Возник над пустой дерюгой ровный свет, яркий и теплый. Будто длинный-длинный проход проложили. И видно стало, что в конце этого прохода чье-то лицо проступает. Неясно, смутно. И так нестерпимо захотелось его увидеть, разглядеть явственней, что тело стало наполняться силой, в нем оживало тепло и локти уже не подламывались; он поднялся, пошел. Свет не исчезал. Наоборот, становился лишь теплее и ярче. И в нем, в этом свете, увидел Харитон Игнатьевич самого себя. Не нынешнего, степенного и небедного, а прошлого, еще молодого, тонкого и звонкого, правда, одетого в старые порты да в рваную рубаху, которая от пота и от многих стирок давно на плечах вылиняла. Как ему хотелось тогда заиметь новые сапоги, картуз с лаковым козырьком и алую, непременно — алую, рубаху-косоворотку, перехваченную наборным пояском! Вышагиваешь по улице, а девки оглядываются. Но откуда такая одежка у вдовьего сына может завестись? С какой сырости? Только и остается одно — помечтать. А тут — хлоп! — все у тебя, парень, будет, полным набором, и картуз, и сапоги, и рубаха алая, только сослужи службу малую. Какую? Да простенькую, большого ума и силы большой не требуется, лишь одна проворность нужна, а проворности тебе, парень, не занимать. Спуститься надо с крыши на веревке да в малое окошко протиснуться, а после засовы изнутри открыть на железных дверях. Согласный? Кивнул он тогда, ничуть не раздумывая, исполнил задание и склад купеческий, который на базаре в городе Сибирске стоял, лихая шайка вычистила до донышка. Но тихо, как задумывалось, не получилось, подоспел не вовремя сторож с колотушкой, да так и остался лежать у железных дверей, распахнутых настежь. Шибко переживал Харитон, хоть и не убивал того сторожа, даже не видел, кто ему кистенем голову раскроил. Но переживал недолго, справил себе наряд, о каком мечтал, да и отправился, красуясь, на вечерку.

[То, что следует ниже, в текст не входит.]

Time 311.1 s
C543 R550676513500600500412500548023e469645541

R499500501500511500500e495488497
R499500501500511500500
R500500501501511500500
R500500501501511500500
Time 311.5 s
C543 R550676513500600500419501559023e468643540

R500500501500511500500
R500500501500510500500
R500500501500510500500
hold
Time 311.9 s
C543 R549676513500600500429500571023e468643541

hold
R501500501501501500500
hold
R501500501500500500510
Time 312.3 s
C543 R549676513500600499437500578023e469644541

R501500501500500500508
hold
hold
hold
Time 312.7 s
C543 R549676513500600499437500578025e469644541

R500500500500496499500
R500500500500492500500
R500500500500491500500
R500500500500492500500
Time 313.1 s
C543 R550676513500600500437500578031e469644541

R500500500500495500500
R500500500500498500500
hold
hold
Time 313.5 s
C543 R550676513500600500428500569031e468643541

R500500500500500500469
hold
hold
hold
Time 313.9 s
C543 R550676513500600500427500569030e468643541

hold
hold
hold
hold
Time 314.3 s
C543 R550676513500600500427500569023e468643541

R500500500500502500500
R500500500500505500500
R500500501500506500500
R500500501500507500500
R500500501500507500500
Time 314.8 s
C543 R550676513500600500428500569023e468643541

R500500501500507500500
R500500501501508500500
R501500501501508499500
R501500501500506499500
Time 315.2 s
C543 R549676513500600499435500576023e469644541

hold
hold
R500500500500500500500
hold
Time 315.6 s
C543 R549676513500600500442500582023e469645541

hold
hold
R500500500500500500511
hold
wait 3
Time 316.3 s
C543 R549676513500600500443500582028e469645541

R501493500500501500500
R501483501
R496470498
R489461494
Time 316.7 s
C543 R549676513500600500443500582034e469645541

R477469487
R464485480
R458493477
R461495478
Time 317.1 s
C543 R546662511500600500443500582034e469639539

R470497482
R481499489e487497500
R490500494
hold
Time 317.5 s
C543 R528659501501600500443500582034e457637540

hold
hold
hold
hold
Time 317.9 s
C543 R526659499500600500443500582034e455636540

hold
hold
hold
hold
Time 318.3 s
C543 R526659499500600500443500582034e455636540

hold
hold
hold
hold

Сейчас же, в свете ярком и теплом, увидел: лежит мужик ничком и только края бороды у него белые, а все остальное — темно-красное.

И еще чье-то лицо впереди замаячило. Харитон Игнатьевич застопорил ход, не желая дальше двигаться, но неведомая сила толкнула в спину, жестко и властно — иди, вспоминай и глаз не отворачивай!

Вспомнил…

Сидит он в своей лавочке махонькой, которую на скудные деньги купил, когда с шайкой развязался, рассудив, что у лихих людей судьба короткая, сидит и горюет: торговля плохо идет, барыша почти не приносит, а чего дальше делать, он ума не приложит.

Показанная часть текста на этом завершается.